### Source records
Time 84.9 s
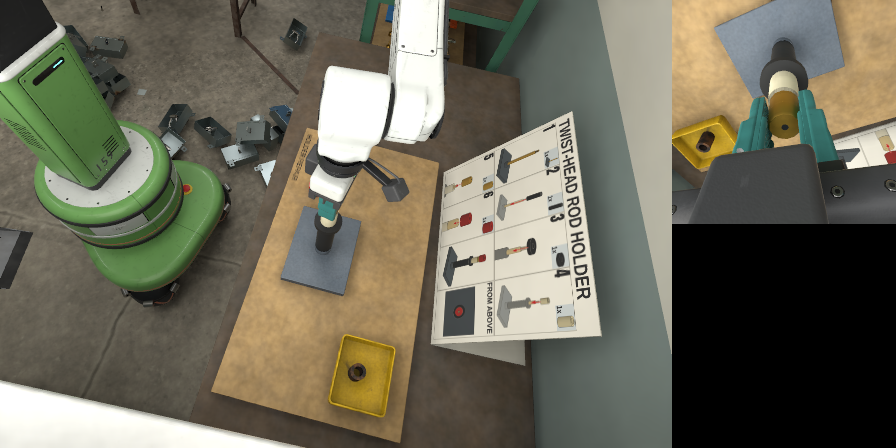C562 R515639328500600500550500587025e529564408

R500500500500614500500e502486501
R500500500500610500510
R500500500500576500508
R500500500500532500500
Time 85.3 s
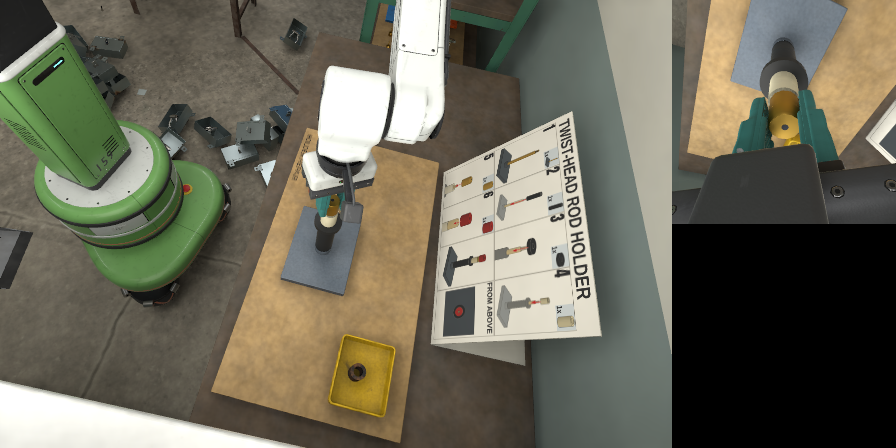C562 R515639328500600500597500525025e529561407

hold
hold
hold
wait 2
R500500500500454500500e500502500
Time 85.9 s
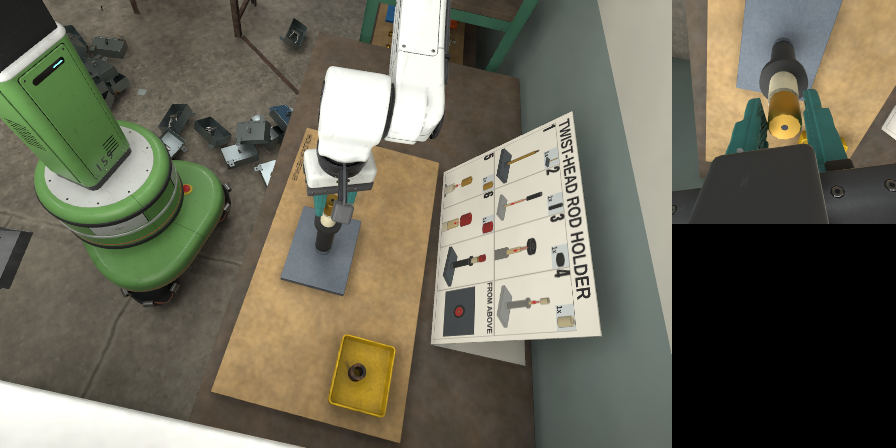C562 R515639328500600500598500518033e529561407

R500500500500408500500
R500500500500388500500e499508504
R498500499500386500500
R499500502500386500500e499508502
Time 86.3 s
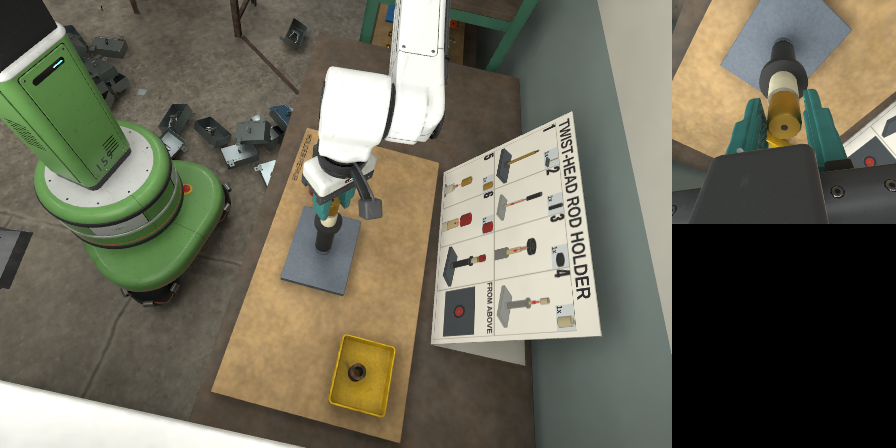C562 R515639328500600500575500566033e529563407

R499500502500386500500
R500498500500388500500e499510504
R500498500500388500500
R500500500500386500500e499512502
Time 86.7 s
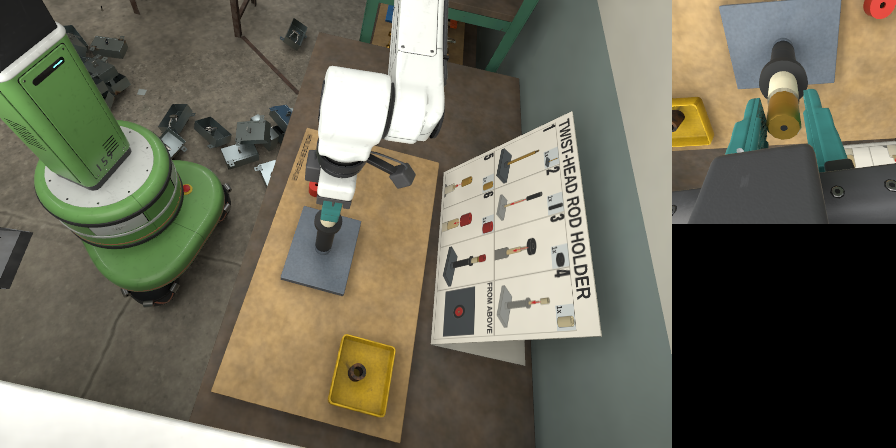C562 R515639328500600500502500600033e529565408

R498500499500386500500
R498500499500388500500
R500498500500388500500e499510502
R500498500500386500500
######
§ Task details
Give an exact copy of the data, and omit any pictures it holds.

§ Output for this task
Time 84.9 s
C562 R515639328500600500550500587025e529564408

R500500500500614500500e502486501
R500500500500610500510
R500500500500576500508
R500500500500532500500
Time 85.3 s
C562 R515639328500600500597500525025e529561407

hold
hold
hold
wait 2
R500500500500454500500e500502500
Time 85.9 s
C562 R515639328500600500598500518033e529561407

R500500500500408500500
R500500500500388500500e499508504
R498500499500386500500
R499500502500386500500e499508502
Time 86.3 s
C562 R515639328500600500575500566033e529563407

R499500502500386500500
R500498500500388500500e499510504
R500498500500388500500
R500500500500386500500e499512502
Time 86.7 s
C562 R515639328500600500502500600033e529565408

R498500499500386500500
R498500499500388500500
R500498500500388500500e499510502
R500498500500386500500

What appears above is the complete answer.